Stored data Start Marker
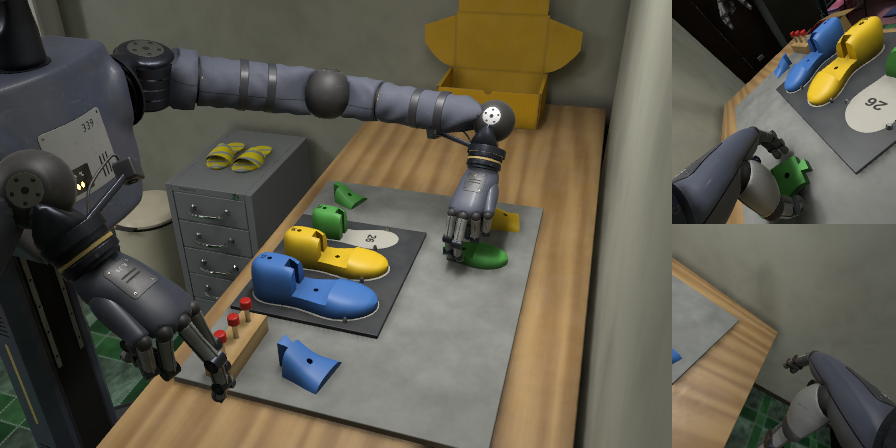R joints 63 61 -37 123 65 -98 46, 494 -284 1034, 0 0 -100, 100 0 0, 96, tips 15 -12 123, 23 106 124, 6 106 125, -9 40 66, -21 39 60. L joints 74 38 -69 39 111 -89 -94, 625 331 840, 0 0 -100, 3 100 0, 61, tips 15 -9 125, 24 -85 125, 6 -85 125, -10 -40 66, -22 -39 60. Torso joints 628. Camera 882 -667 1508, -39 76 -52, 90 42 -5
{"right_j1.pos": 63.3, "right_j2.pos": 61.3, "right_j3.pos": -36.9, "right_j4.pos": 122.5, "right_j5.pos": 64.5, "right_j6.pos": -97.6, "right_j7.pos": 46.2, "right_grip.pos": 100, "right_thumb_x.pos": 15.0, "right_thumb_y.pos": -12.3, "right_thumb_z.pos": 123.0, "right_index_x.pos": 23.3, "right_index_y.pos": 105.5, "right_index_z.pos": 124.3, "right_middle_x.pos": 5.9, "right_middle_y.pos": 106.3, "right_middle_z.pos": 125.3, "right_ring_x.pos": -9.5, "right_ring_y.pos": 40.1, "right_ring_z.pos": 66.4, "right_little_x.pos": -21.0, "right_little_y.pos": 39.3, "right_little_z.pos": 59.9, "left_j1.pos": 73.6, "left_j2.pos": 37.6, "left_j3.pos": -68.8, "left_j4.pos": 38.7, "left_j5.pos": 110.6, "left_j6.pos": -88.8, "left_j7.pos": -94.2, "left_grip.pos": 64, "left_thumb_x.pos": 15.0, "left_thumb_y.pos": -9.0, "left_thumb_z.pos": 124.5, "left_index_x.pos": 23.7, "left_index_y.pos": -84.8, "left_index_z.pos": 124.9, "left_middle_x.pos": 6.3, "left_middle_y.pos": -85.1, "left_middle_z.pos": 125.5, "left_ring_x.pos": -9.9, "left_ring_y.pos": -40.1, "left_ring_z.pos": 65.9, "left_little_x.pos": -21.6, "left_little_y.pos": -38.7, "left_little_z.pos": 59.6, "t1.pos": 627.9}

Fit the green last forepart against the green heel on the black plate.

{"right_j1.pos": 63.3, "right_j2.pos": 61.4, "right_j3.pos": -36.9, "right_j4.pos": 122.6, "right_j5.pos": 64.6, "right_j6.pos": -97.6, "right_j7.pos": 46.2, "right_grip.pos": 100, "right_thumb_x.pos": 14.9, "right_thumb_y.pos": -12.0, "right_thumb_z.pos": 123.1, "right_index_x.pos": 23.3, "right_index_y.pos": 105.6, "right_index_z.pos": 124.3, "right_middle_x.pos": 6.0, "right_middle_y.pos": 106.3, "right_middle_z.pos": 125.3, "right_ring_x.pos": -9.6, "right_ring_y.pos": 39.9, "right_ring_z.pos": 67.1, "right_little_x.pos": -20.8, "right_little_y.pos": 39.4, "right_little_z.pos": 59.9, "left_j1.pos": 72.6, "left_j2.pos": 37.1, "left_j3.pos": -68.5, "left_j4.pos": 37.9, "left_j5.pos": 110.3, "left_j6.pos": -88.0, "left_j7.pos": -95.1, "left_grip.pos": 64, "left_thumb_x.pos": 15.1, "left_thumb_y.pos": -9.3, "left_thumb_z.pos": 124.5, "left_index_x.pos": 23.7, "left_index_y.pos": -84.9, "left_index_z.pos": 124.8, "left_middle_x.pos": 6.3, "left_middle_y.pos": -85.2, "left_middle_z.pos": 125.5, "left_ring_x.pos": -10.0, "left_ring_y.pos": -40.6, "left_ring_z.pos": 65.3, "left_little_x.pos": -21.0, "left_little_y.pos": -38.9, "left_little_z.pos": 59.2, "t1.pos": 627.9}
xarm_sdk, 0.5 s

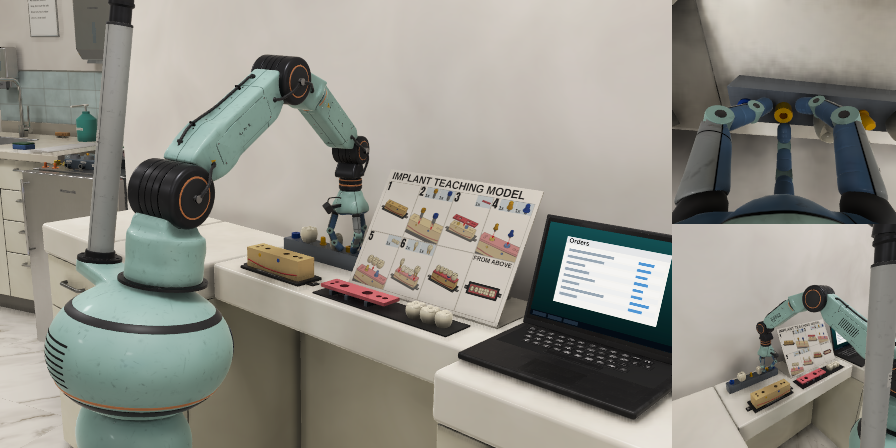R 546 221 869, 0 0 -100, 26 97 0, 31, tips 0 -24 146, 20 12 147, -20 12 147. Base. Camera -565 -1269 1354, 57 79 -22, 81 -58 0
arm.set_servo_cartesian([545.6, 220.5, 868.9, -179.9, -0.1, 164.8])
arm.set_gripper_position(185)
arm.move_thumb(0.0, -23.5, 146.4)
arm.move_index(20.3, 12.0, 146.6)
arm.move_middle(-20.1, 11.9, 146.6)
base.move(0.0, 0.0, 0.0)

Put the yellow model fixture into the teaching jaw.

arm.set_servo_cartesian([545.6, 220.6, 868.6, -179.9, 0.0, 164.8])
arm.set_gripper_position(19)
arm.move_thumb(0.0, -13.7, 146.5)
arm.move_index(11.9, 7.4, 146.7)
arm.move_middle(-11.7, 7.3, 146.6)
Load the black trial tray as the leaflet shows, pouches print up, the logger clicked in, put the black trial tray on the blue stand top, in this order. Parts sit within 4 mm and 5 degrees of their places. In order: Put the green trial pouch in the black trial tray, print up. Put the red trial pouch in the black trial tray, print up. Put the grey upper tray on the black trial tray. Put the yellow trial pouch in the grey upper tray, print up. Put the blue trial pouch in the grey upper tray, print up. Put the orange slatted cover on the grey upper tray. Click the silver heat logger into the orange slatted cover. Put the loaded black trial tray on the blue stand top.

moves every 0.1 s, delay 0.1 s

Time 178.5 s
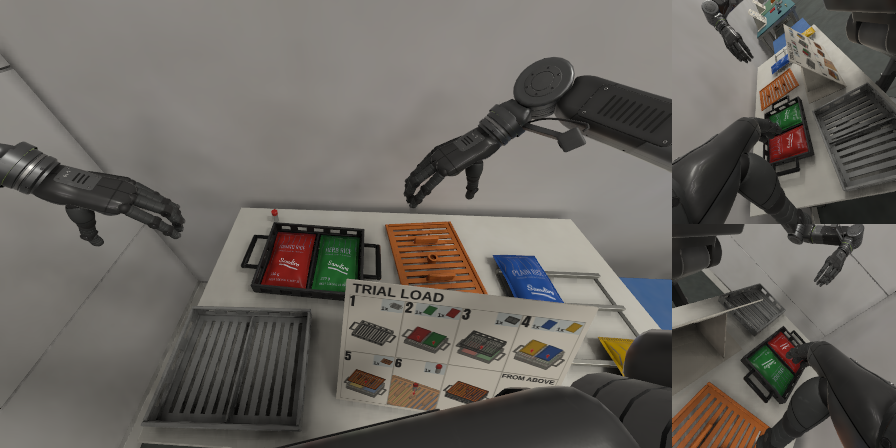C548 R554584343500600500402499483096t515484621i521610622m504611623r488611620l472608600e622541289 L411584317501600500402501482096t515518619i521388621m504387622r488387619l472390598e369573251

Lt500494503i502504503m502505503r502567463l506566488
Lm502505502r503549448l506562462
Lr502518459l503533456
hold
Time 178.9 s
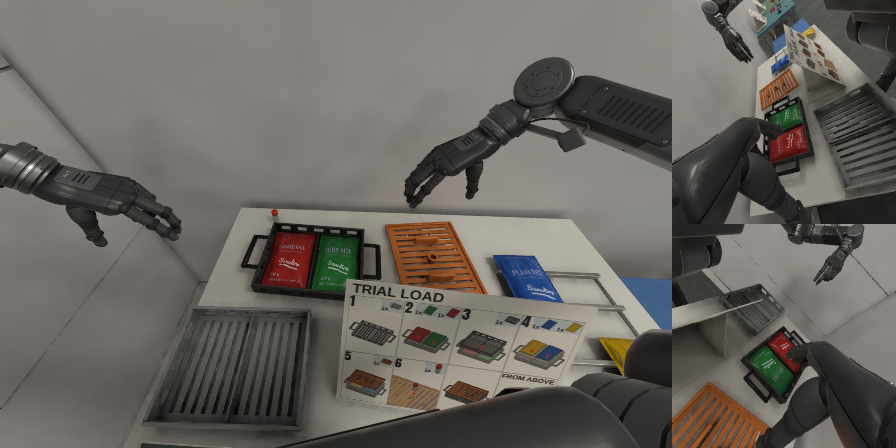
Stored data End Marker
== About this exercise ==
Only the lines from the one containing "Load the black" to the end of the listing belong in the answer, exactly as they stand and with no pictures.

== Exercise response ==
Load the black trial tray as the leaflet shows, pouches print up, the logger clicked in, put the black trial tray on the blue stand top, in this order. Parts sit within 4 mm and 5 degrees of their places. In order: Put the green trial pouch in the black trial tray, print up. Put the red trial pouch in the black trial tray, print up. Put the grey upper tray on the black trial tray. Put the yellow trial pouch in the grey upper tray, print up. Put the blue trial pouch in the grey upper tray, print up. Put the orange slatted cover on the grey upper tray. Click the silver heat logger into the orange slatted cover. Put the loaded black trial tray on the blue stand top.

moves every 0.1 s, delay 0.1 s

Time 178.5 s
C548 R554584343500600500402499483096t515484621i521610622m504611623r488611620l472608600e622541289 L411584317501600500402501482096t515518619i521388621m504387622r488387619l472390598e369573251

Lt500494503i502504503m502505503r502567463l506566488
Lm502505502r503549448l506562462
Lr502518459l503533456
hold
Time 178.9 s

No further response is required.